关于和井柏然的恋情,倪妮说了什么?

岁末年终,电影市场越来越热闹。在一众视效大片、魔幻巨制、直男喜剧中,网络小说改编、小妞电影范儿的《28岁未成年》也许显得有些“小”,但其实是用奇幻的外壳,包装了现代女性追求独立的寓言。

影片中凉夏的困境,投射在张末和倪妮的身上,实际上就是被贴上的标签,一个是张艺谋的女儿,一个是张艺谋提携的“谋女郎”,两个人似乎都与这位中国最负盛名的导演捆绑,但当她们自信果断地接受访问时,这些标签都会消减,把她们自己呈现出来。

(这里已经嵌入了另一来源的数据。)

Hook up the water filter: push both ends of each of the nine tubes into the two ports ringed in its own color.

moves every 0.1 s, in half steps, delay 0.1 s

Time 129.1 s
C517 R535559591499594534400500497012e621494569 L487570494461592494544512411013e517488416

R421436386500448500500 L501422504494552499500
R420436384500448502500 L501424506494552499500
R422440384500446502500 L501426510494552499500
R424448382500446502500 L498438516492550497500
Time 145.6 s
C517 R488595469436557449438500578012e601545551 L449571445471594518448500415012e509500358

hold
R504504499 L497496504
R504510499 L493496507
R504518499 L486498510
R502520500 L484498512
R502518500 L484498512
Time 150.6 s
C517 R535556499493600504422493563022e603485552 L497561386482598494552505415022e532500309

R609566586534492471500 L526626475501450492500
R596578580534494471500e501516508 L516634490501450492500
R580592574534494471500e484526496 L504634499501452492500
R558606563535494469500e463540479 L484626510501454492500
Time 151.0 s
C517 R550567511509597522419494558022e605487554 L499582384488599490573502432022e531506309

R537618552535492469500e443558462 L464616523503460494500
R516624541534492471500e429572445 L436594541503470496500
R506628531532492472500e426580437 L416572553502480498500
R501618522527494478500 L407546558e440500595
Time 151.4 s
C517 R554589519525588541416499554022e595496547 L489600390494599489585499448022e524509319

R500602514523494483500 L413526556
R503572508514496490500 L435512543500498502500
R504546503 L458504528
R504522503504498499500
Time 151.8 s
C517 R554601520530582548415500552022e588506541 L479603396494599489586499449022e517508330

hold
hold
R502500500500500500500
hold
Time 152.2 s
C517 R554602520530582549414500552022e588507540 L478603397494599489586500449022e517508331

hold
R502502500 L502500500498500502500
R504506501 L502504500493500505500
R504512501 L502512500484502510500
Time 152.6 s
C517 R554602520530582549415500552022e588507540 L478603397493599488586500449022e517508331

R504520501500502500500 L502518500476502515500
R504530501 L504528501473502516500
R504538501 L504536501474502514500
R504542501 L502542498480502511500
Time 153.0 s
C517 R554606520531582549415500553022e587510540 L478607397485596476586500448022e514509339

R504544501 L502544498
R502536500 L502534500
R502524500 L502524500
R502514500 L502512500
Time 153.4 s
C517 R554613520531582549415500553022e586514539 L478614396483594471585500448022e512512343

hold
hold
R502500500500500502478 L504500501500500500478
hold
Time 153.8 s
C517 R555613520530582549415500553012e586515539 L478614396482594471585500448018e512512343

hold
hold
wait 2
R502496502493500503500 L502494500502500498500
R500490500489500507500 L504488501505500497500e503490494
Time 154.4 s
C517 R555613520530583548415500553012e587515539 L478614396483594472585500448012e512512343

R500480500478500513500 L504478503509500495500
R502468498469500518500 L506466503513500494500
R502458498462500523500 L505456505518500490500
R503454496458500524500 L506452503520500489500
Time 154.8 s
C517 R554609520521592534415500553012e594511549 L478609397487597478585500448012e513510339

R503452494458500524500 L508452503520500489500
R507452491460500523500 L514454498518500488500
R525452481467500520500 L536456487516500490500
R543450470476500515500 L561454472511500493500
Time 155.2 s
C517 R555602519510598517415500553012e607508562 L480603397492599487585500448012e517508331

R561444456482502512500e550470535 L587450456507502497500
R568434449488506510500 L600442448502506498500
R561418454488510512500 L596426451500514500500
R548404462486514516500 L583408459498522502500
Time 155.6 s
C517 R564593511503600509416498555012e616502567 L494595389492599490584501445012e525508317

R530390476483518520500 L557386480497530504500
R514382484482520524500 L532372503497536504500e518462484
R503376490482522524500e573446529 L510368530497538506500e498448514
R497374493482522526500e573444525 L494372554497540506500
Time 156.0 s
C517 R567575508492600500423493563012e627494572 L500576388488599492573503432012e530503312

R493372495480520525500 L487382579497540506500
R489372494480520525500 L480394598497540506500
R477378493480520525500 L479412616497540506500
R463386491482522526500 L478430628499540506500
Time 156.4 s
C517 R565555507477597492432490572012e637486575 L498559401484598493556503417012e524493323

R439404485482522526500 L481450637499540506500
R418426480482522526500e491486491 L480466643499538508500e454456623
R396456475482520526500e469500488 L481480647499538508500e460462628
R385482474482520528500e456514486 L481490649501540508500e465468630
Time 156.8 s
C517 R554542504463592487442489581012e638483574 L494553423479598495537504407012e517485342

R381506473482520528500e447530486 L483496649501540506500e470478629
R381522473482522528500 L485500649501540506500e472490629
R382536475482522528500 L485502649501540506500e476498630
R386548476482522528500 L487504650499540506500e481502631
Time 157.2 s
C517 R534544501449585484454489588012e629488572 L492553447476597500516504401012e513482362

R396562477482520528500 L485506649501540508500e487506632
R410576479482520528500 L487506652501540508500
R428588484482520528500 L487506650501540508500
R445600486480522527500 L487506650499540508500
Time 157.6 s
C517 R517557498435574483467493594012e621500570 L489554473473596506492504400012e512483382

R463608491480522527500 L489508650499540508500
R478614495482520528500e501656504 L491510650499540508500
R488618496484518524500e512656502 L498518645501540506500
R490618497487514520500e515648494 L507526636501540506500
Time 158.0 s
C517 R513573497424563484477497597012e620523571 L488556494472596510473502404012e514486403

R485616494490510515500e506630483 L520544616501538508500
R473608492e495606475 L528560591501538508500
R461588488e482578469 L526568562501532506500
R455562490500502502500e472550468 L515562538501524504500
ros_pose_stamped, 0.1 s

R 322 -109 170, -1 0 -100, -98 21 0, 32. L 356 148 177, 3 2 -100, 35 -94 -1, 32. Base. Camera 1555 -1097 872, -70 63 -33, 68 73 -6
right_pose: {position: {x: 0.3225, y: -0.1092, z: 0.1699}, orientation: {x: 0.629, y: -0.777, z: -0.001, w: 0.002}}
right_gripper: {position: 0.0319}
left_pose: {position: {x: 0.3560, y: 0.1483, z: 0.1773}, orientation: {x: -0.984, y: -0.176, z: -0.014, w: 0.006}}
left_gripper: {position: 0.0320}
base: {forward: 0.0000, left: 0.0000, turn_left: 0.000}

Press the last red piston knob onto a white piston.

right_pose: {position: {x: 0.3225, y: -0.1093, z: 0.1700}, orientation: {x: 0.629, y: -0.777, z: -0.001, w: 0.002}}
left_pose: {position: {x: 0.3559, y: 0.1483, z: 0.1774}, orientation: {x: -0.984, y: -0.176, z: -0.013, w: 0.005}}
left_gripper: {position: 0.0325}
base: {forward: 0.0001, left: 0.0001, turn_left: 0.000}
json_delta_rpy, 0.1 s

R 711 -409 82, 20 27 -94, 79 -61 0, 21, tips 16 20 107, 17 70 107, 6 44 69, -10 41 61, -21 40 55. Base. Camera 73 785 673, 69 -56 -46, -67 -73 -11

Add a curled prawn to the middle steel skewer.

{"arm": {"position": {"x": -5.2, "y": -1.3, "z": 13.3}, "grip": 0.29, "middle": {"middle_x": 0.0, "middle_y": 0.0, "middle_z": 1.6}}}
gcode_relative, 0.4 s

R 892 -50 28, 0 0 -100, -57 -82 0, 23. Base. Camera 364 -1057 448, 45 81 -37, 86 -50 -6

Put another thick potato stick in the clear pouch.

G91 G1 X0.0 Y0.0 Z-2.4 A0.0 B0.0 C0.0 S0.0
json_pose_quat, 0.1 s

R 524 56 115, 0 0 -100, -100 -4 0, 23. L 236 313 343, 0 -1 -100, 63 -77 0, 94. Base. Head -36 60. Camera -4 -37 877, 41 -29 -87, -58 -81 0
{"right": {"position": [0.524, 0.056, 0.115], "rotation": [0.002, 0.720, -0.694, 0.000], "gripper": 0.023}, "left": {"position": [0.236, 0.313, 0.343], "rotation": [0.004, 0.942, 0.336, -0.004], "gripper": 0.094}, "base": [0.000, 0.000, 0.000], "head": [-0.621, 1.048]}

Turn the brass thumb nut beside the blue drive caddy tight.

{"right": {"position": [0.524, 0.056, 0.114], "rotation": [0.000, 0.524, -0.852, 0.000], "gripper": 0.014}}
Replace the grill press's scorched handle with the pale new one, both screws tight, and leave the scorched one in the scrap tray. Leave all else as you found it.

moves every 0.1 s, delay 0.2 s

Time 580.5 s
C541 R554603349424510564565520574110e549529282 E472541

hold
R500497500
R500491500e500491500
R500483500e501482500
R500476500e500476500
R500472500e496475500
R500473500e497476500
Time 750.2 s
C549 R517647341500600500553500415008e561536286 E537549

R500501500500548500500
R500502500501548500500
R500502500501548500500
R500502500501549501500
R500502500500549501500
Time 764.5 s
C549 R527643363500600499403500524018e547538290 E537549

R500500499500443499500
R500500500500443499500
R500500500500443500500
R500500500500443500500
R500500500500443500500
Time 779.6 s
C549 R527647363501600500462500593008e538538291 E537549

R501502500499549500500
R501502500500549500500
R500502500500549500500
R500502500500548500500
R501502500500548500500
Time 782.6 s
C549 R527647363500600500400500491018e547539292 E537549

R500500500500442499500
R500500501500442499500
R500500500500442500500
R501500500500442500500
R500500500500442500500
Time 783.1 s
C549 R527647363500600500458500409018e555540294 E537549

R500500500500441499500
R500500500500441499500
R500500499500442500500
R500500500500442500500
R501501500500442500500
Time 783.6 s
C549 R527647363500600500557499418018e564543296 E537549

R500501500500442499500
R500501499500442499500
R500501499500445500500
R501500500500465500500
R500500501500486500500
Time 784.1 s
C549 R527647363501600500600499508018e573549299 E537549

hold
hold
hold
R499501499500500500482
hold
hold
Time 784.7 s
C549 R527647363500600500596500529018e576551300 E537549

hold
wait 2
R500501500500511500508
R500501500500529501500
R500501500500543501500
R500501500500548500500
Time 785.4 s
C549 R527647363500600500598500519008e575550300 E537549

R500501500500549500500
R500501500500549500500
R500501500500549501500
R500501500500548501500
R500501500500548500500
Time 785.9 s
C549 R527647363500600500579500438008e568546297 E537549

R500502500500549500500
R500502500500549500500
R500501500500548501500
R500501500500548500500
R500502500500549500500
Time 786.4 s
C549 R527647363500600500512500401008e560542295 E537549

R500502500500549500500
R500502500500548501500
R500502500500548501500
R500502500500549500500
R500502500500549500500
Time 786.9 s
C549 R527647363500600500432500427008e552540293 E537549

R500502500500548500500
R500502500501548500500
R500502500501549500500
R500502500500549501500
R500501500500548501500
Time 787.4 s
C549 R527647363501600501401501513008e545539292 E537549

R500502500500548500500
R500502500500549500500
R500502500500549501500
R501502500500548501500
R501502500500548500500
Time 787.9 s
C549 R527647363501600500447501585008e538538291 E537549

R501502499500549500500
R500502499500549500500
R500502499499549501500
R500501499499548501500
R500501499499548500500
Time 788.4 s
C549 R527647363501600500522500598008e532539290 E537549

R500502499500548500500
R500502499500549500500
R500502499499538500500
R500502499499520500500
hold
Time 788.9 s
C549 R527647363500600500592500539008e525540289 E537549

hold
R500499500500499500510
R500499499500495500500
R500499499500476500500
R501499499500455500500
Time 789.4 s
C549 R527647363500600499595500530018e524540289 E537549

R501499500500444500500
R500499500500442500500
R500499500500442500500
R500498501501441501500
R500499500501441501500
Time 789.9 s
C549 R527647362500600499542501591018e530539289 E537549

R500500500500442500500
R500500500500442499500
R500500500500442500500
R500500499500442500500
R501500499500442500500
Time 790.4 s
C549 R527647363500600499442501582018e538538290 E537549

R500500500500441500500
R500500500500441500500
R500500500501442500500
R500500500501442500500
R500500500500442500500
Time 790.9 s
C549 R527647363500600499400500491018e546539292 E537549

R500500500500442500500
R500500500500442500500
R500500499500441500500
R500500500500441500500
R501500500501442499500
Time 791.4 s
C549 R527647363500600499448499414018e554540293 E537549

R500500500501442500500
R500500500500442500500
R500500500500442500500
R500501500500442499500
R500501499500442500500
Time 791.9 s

张末和倪妮是在张艺谋的《金陵十三钗》片场相识的,当时张末已经是第一副导演加剪辑师了,倪妮则是新任“谋女郎”,那时候张末与外国老公孟丹青正在恋爱中,当时还瞒着倪妮。后来,两人才成为无话不谈的好姐妹。决定开拍《28岁未成年》时,张末第一个想到的就是倪妮:“一个活泼可爱的小姑娘,结果要演一个风尘女子,这种可塑性让我印象非常深刻。”

《金陵十三钗》的男主角克里斯蒂安-贝尔曾说,张艺谋在片场犹如皇帝一般,比较独裁,张末则认为,亚洲和美国的片场制度虽有不同,但导演工作都是为故事服务的。而在家庭里,她更加不觉得父亲有多强势,因为自己十五岁就出国了,而且“父亲不会约束我,反而是鼓励我去追求想要的东西”。

张末:父亲很强不会成为压力 家庭教育令我更追求自由

之前有听《金陵十三钗》的男主角贝尔说,其实张艺谋导演在片场就像一个皇帝一样,当然这也是亚洲导演共同的一个特点,比较导演中心制,跟您之后去美国接受的教育,倡导的那种尊重个人是不是有很大的不同?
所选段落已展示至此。